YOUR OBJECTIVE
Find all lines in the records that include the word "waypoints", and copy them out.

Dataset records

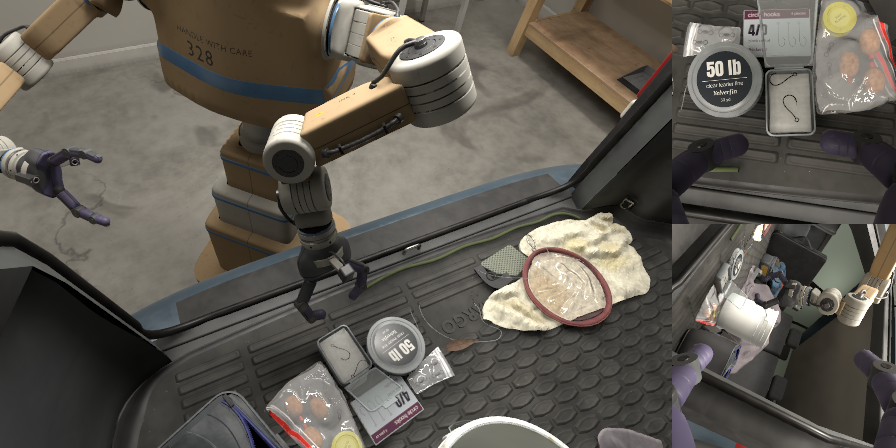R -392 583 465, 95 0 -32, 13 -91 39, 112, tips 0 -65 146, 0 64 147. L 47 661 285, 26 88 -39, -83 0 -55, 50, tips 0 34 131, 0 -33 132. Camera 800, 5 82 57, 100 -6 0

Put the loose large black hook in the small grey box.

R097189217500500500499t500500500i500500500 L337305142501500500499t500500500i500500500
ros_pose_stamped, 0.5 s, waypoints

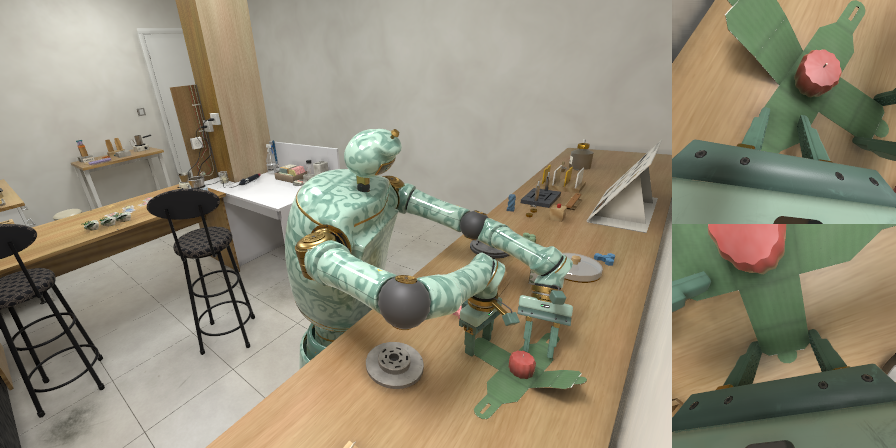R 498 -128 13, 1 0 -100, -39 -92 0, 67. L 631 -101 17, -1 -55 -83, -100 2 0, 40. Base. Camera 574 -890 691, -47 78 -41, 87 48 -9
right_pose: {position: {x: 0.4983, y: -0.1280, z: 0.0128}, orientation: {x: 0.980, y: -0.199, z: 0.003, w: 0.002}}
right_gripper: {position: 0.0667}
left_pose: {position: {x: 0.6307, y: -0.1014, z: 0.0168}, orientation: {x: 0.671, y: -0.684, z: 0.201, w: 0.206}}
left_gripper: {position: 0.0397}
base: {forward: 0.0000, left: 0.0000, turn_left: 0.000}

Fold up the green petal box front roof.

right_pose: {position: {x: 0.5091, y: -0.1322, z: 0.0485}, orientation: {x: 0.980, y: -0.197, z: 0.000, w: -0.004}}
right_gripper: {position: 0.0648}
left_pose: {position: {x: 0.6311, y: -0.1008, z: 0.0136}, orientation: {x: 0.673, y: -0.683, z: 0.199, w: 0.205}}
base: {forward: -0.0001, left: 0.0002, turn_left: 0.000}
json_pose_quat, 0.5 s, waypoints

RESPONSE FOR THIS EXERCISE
ros_pose_stamped, 0.5 s, waypoints
json_pose_quat, 0.5 s, waypoints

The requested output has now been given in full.